Abstract : In this paper, we are concerned with regularized regression problems where the prior regularizer is a proper lower semicontinuous and convex function which is also partly smooth relative to a Riemannian submanifold. This encompasses as special cases several known penalties such as the Lasso ($\ell^1$-norm), the group Lasso ($\ell^1-\ell^2$-norm), the $\ell^\infty$-norm, and the nuclear norm. This also includes so-called analysis-type priors, i.e. composition of the previously mentioned penalties with linear operators, typical examples being the total variation or fused Lasso penalties.
We study the sensitivity of any regularized minimizer to perturbations of the observations and provide its precise local parameterization.

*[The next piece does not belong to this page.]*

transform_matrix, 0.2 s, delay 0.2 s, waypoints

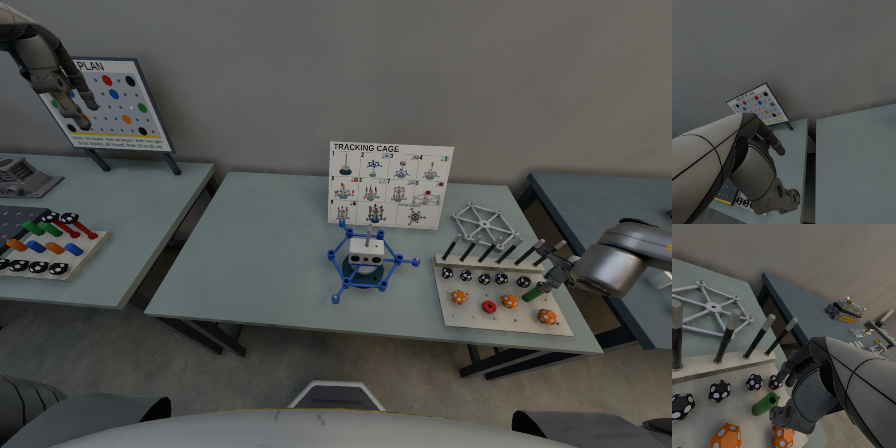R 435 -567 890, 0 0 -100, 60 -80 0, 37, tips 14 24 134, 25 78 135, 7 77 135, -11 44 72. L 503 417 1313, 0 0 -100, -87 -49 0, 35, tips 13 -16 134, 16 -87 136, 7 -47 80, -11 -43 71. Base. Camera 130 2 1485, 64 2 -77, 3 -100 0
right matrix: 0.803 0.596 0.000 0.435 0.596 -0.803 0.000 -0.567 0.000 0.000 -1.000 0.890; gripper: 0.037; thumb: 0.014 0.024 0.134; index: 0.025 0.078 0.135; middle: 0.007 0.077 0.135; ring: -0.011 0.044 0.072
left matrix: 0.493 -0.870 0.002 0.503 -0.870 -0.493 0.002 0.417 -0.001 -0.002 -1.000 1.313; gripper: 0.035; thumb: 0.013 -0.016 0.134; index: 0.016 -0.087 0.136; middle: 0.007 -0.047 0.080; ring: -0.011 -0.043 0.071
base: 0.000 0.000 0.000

Our main sensitivity analysis result shows that the predictor moves locally stably along the same active submanifold as the observations undergo small perturbations. This local stability is a consequence of the smoothness of the regularizer when restricted to the active submanifold, which in turn plays a pivotal role to get a closed form expression for the variations of the predictor w.r.t. observations. We also show that, for a variety of regularizers, including polyhedral ones or the group Lasso and its analysis counterpart, this divergence formula holds Lebesgue almost everywhere.
When the perturbation is random (with an appropriate continuous distribution), this allows us to derive an unbiased estimator of the degrees of freedom and of the risk of the estimator prediction.
Our results hold true without requiring the design matrix to be full column rank.
They generalize those already known in the literature such as the Lasso problem, the general Lasso problem (analysis $\ell^1$-penalty), or the group Lasso where existing results for the latter assume that the design is full column rank.